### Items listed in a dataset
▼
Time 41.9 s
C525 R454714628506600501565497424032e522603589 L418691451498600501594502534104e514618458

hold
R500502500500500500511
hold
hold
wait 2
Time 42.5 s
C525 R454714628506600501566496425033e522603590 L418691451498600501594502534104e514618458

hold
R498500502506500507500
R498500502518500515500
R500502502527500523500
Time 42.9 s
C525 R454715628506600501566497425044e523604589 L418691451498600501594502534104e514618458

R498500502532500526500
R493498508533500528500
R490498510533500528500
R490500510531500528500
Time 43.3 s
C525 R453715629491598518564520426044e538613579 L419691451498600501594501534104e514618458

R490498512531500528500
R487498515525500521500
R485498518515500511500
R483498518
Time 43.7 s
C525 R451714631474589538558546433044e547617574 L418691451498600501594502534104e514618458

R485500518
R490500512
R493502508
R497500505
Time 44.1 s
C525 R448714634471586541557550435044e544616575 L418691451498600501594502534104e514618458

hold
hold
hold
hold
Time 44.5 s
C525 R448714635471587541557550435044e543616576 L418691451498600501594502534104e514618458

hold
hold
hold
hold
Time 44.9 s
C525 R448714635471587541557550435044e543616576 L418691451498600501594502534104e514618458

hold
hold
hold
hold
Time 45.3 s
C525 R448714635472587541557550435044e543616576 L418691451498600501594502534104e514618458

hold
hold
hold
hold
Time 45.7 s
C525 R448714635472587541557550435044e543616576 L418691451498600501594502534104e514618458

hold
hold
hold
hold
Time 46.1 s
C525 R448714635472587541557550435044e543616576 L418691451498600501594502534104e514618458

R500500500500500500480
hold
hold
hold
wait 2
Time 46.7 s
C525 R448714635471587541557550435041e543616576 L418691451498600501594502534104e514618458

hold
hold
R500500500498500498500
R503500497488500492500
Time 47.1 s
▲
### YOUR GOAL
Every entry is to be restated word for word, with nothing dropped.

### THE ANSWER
Time 41.9 s
C525 R454714628506600501565497424032e522603589 L418691451498600501594502534104e514618458

hold
R500502500500500500511
hold
hold
wait 2
Time 42.5 s
C525 R454714628506600501566496425033e522603590 L418691451498600501594502534104e514618458

hold
R498500502506500507500
R498500502518500515500
R500502502527500523500
Time 42.9 s
C525 R454715628506600501566497425044e523604589 L418691451498600501594502534104e514618458

R498500502532500526500
R493498508533500528500
R490498510533500528500
R490500510531500528500
Time 43.3 s
C525 R453715629491598518564520426044e538613579 L419691451498600501594501534104e514618458

R490498512531500528500
R487498515525500521500
R485498518515500511500
R483498518
Time 43.7 s
C525 R451714631474589538558546433044e547617574 L418691451498600501594502534104e514618458

R485500518
R490500512
R493502508
R497500505
Time 44.1 s
C525 R448714634471586541557550435044e544616575 L418691451498600501594502534104e514618458

hold
hold
hold
hold
Time 44.5 s
C525 R448714635471587541557550435044e543616576 L418691451498600501594502534104e514618458

hold
hold
hold
hold
Time 44.9 s
C525 R448714635471587541557550435044e543616576 L418691451498600501594502534104e514618458

hold
hold
hold
hold
Time 45.3 s
C525 R448714635472587541557550435044e543616576 L418691451498600501594502534104e514618458

hold
hold
hold
hold
Time 45.7 s
C525 R448714635472587541557550435044e543616576 L418691451498600501594502534104e514618458

hold
hold
hold
hold
Time 46.1 s
C525 R448714635472587541557550435044e543616576 L418691451498600501594502534104e514618458

R500500500500500500480
hold
hold
hold
wait 2
Time 46.7 s
C525 R448714635471587541557550435041e543616576 L418691451498600501594502534104e514618458

hold
hold
R500500500498500498500
R503500497488500492500
Time 47.1 s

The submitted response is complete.